Firstly, instead of using JavaMail directly, I recommend using the Jakarta Commons Email library. This really simplifies the issue a lot!
The code is now:
HtmlEmail email = new HtmlEmail();
email.setHostName(mailserver);
email.setAuthentication(username, password);
email.setSmtpPort(port);
email.setFrom(fromEmail);
email.addTo(to);
email.setSubject(subject);
email.setTextMsg(textBody);
email.setHtmlMsg(htmlBody);
email.setDebug(true);
email.send();
Talk about simple.
However, there is still an issue. The html version of the email works great in Gmail, Hotmail, etc. But it still won't correctly display in Outlook. It always wants to display the text version and I'm not sure why. I suspect it's a setting in Outlook, but I can't find it...
In addition to removing the html.setHeader("Content-Type", html.getContentType())
call as suggest already, I'd replace the line:
MimeMultipart content = new MimeMultipart();
…with:
MimeMultipart content = new MimeMultiPart("alternative");
…and removing the line:
message.setHeader("Content-Type" , content.getContentType() );
The default MimeMultiPart constructor could be causing problems with a "multipart/mixed" content-type.
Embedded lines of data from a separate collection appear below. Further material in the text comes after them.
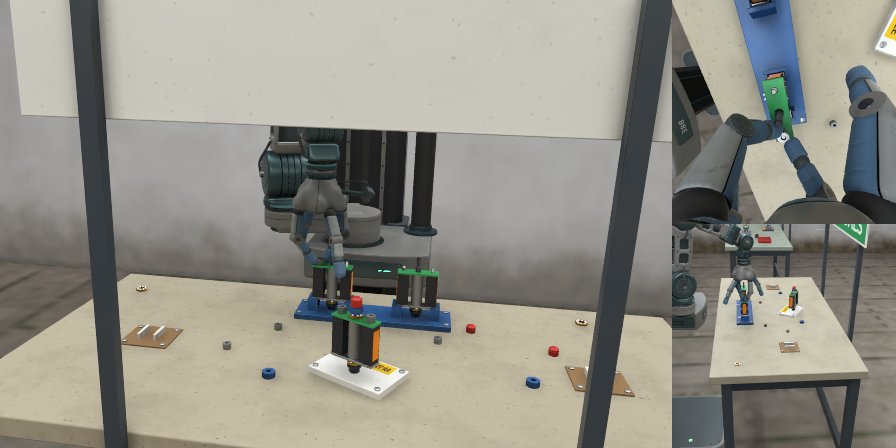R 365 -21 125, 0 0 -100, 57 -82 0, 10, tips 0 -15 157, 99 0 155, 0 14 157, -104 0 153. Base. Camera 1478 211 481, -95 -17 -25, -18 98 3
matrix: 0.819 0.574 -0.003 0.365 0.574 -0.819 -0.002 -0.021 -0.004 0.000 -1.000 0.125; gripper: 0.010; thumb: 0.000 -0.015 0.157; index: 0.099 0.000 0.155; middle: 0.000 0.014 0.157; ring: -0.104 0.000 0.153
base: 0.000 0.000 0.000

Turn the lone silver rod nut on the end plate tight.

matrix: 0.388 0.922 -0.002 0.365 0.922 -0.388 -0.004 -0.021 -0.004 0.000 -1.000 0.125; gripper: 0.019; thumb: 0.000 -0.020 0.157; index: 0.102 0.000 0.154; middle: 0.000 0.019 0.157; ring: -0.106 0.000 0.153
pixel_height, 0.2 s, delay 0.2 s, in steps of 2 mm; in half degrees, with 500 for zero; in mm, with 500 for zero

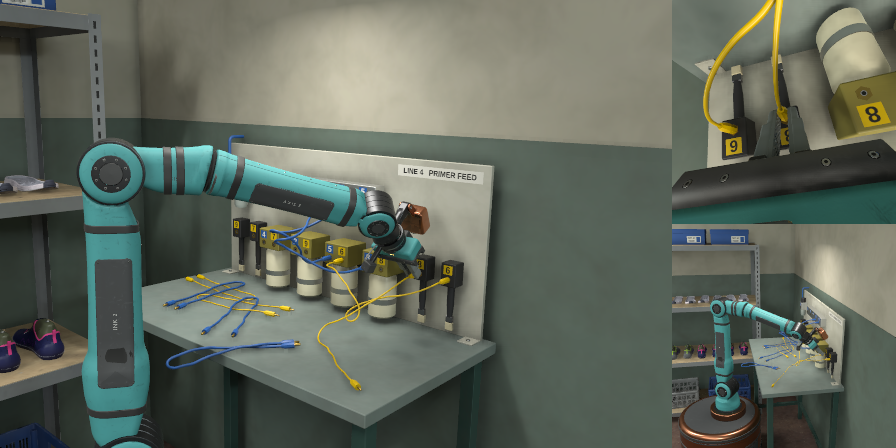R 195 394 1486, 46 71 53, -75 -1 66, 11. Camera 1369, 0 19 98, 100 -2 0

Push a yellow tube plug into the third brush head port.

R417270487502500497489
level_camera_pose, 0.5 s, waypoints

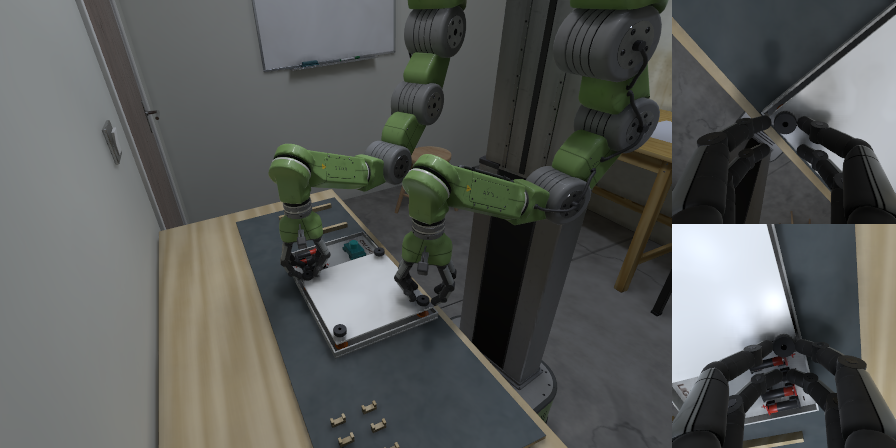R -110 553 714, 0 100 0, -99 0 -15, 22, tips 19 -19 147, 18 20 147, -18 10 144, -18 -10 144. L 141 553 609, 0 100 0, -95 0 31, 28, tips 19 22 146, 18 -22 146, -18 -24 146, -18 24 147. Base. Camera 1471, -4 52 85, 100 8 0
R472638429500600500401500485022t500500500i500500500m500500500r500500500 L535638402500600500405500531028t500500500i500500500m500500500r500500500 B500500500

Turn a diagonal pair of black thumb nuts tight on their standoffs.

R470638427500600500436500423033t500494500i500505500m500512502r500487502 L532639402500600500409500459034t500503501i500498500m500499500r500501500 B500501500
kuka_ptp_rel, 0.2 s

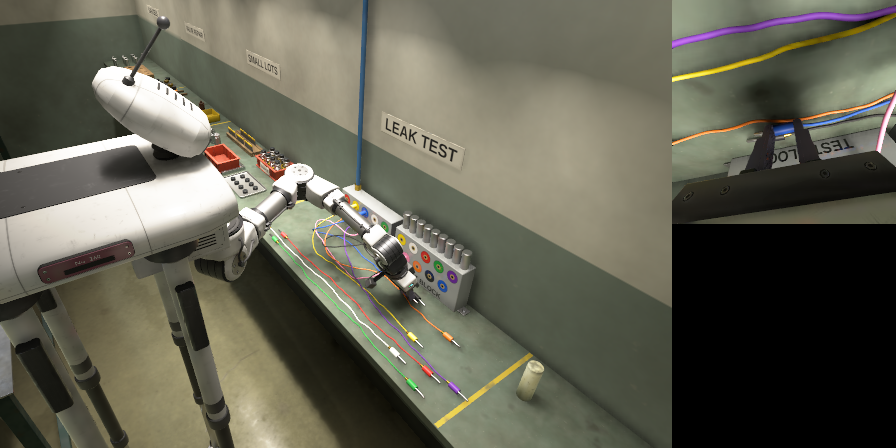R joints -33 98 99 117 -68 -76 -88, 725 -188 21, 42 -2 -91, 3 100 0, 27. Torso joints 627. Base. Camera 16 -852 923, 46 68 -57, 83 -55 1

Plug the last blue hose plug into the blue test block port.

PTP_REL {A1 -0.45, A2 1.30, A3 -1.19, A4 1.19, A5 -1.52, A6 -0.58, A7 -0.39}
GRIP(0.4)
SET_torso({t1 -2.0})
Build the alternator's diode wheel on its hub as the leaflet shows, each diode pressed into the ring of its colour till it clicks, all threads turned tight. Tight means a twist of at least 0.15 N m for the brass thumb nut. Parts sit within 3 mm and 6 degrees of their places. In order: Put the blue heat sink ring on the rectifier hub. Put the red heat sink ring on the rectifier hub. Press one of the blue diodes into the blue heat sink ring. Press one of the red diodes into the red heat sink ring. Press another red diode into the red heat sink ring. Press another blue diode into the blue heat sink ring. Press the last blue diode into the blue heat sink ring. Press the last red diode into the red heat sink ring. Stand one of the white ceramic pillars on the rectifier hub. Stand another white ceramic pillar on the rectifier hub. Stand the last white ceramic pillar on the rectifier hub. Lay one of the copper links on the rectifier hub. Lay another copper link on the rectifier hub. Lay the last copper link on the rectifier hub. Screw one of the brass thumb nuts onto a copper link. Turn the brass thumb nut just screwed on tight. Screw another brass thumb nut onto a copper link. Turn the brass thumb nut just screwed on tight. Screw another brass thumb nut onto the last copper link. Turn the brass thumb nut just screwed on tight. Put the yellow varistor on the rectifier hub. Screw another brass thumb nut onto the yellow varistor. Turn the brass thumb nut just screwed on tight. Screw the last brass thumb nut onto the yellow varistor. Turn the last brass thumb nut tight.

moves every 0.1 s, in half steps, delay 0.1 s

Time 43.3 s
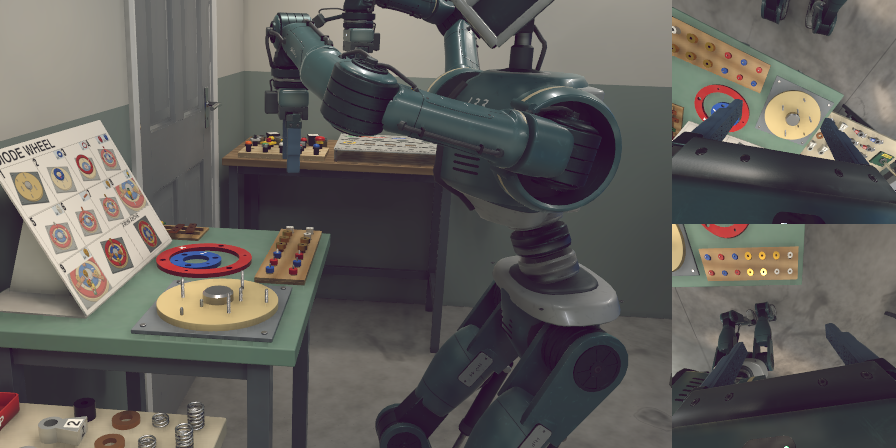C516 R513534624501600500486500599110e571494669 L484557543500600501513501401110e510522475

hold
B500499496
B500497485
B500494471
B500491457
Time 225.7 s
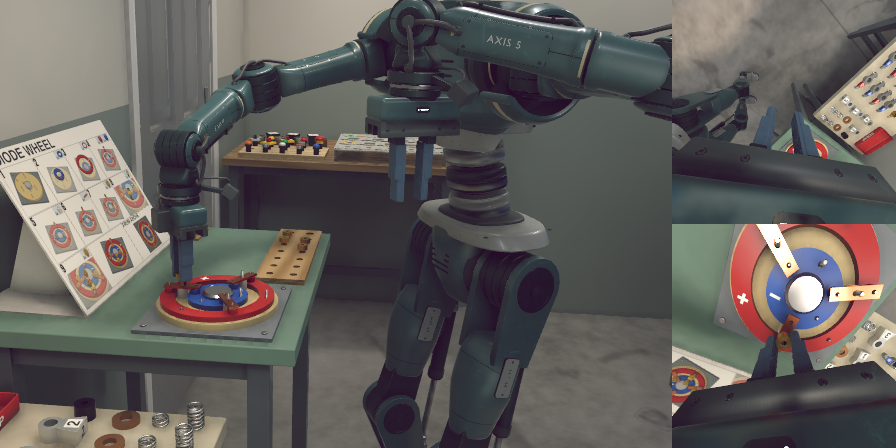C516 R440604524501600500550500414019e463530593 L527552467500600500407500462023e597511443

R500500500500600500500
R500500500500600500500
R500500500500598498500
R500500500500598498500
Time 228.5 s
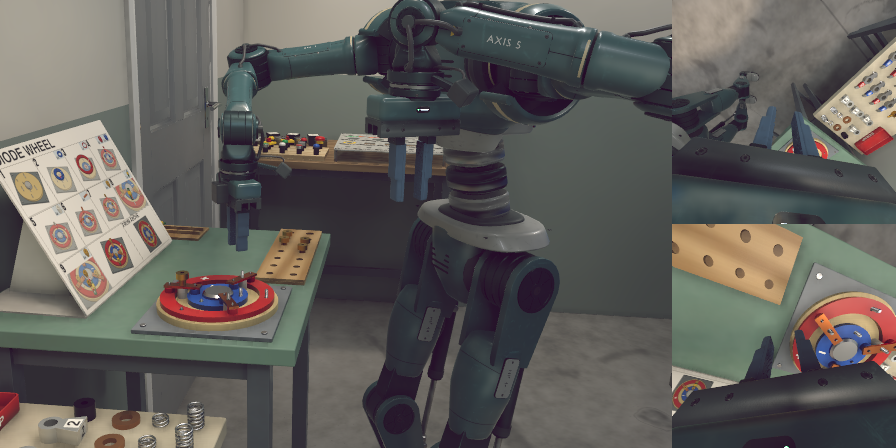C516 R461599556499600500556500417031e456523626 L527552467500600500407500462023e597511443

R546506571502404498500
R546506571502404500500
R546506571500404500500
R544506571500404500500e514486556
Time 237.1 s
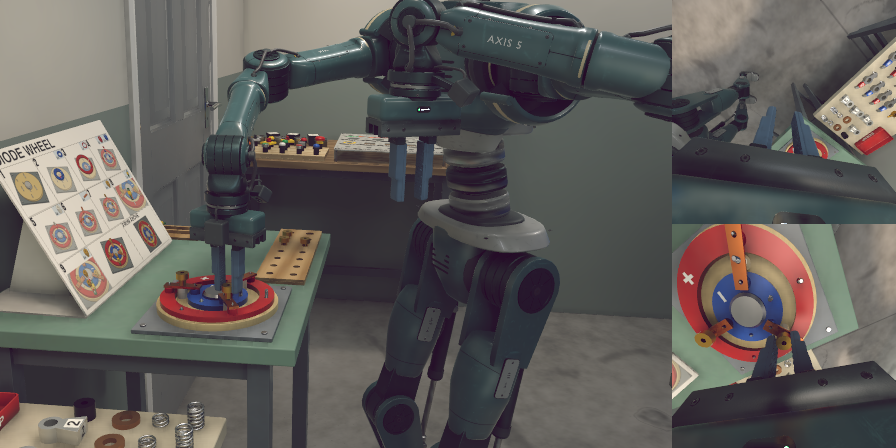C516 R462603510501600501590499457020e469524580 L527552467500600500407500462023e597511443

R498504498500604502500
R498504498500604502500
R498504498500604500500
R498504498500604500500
When using multipart/alternative, the alternatives are ordered by how faithful they are to the original, with the best rendition last. However, clients usually give users an option to display plain text, even when HTML is present. Are you sure that this option is not enabled in Outlook? How do other user agents, like Thunderbird, or GMail, treat your messages?
Also, ensure that the HTML is well-formed. I'd validate the HTML content with the W3 validation service, and possibly save it into a file and view it with different versions of IE too. Maybe there's a flaw there causing Outlook to fall back to plain text.
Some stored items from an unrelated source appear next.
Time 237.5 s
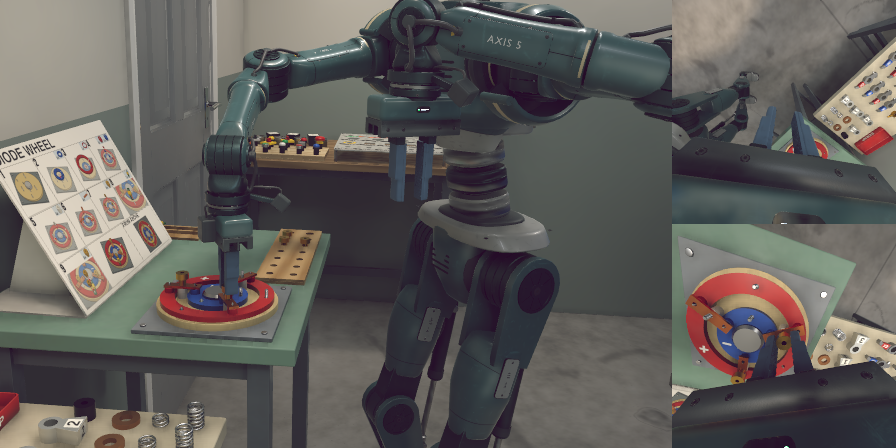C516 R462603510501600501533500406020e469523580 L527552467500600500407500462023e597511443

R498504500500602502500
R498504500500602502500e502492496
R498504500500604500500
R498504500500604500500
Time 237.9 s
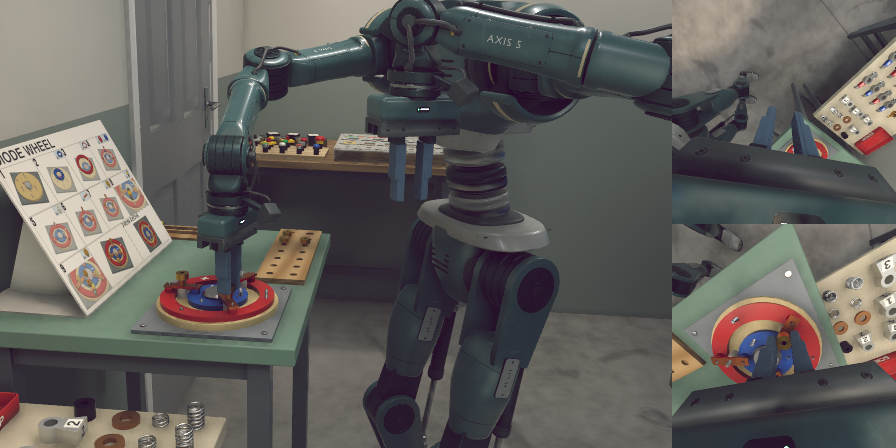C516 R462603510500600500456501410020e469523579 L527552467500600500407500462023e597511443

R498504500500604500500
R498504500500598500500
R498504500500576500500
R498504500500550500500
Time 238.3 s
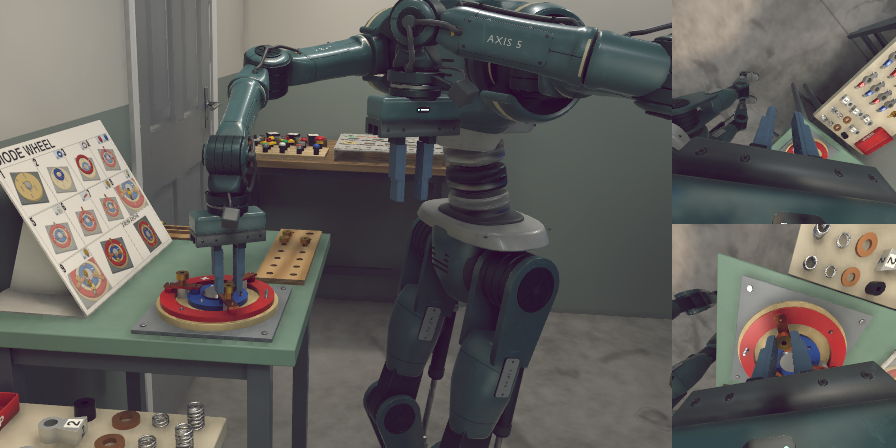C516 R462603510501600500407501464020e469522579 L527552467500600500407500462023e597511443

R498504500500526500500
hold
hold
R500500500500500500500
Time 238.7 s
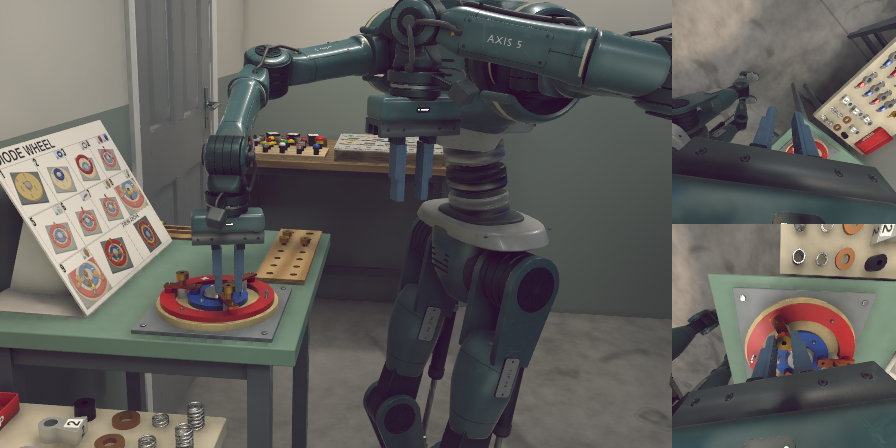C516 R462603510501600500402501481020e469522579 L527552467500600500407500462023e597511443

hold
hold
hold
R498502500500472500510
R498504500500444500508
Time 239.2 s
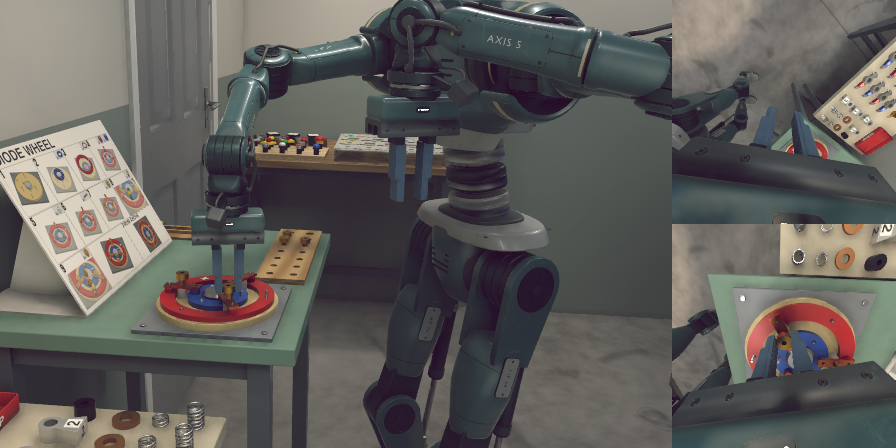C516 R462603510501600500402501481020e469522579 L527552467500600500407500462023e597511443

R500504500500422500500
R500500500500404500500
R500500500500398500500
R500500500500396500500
html.setContent(htmlBody, "text/html");
html.setHeader("MIME-Version" , "1.0" );
html.setHeader("Content-Type" , html.getContentType() );
setContent and setHeader("Content-Type", String) do the same thing - is it possible that html.getContentType() is returning something other than text/html?
Expanding based on comment and #PhilLho & #erickson's answer (geez, I must type slowly), use:
MimeMultipart content = new MimeMultipart("alternative")
Change this To:
message.setContent(new String(sBuffer.toString().getBytes(), "iso-8859-1"), "text/html; charset=\"iso-8859-1\"");
The content char set need to be set, I don't see why the content itself.
Should rather be:
message.setContent(sBuffer.toString(), "text/html;charset=iso-8859-1");
I used the following code:
mimeBodyPart1.setDataHandler(new DataHandler(new ByteArrayDataSource(messageBody, "text/html; charset=utf-8")));
multiPart.addBodyPart(mimeBodyPart1);
message.setContent(multiPart, "text/html; charset=utf-8");
Now, Outlook displays in html format.
You should look at the source of the received message: is the Content-Type of the message multipart/alternative?
message.setContent(new String(sBuffer.toString().getBytes(), "iso-8859-1"), "text/html; charset=iso-8859-1");
Should solve your problem (removed \" characters).
workaroung solution solved outlook 2003: This message uses a character set that is not supported by the Internet Service. doesn't display correctly.
It could be due to the encoding. Most html pages use iso-8859-1 not cp-1252 try changing
For example, your code is:
message.setContent(sBuffer.toString(), "text/html");
Change this to:
message.setContent(new String(sBuffer.toString().getBytes(), "iso-8859-1"), "text/html; charset=\"iso-8859-1\"");
This throws a new checked exception : java.io.UnsupportedEncodingException so you need to declare it to be thrown or catch it.
iso-8859-1 is supported so, the exception will never be thrown unless something gets corrupted with your rt.jar.